Keempat, pendukung Agus-Silvi mengalihkan dukungan kepada Anis-Sandi sebab kedua pasangan itu mempunyai program dan cita-cita yang sama, yakni ramah kepada kaum miskin kota dan tidak melakukan penggusuran. Kedua pasangan itu tidak akan melakukan apa yang sudah dilakukan Ahok yang dirasa tidak manusiawi dan melanggar aturan yang ada serta kontrak politik sebelumnya, yakni sering menggusur warganya.
Meski tidak menggusur dan hendak membangun warga di tepian sungai masih bisa dikatakan janji namun kesamaan program inilah yang bisa menyatukan aspirasi pendukung Agus-Silvi dengan Anis-Sandi.
Ketika selisih Anis-Sandi dan Ahok Djarot hanya sekitar 2 persen hingga 3 persen dan ketika mayoritas pendukung Agus-Silvi akan mengalihkan dukungan kepada Anis-Sandi maka di atas itung-itungan, Anis-Sandi akan menjadi pemenang Pilkada.

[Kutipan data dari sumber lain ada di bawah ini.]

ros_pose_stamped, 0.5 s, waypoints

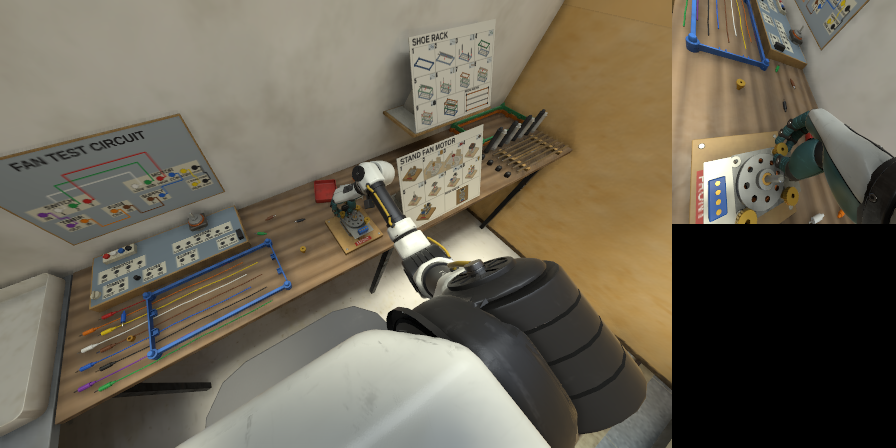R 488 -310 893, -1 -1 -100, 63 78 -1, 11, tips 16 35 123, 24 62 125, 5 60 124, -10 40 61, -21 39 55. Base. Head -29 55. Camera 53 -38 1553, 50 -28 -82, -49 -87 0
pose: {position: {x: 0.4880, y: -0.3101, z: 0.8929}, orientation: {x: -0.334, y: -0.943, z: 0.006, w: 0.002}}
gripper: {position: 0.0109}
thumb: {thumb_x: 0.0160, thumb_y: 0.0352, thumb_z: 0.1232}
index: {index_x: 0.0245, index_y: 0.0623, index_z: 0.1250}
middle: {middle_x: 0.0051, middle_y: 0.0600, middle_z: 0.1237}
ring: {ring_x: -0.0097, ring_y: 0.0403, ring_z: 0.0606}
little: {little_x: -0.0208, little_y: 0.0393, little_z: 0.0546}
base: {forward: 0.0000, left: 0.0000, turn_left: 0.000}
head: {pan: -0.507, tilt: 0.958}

Tinggal sekarang bagaimana tim sukses Anis-Sandi bisa merawat dan menjaga pemilihnya di Putaran I dan menyakinkan pemilih Agus-Silvi pada Putaran II untuk merapat padanya.
Masa-masa penantian pada pencoblosan Putaran II, 19 April 2017, merupakan masa-masa yang rawan terjadinya pengalihan dukungan secara tiba-tiba dan massal. Untuk itu pasangan calon yang masih bertahan mereka akan menjaga citra atau melakukan pencitraan. Misalnya, biasanya kasar menerima warga di Balaikota, tiba-tiba santun dan akomodatif terhadap aspirasi. Pasangan yang ada tak hanya memoles citra namun juga merisaukan kampanye hitam, kampanye negatif, pelaporan atas dugaan kejahatan atau korupsi, dan yang paling berbahaya adalah ancaman money politic dan kecurangan pemilu.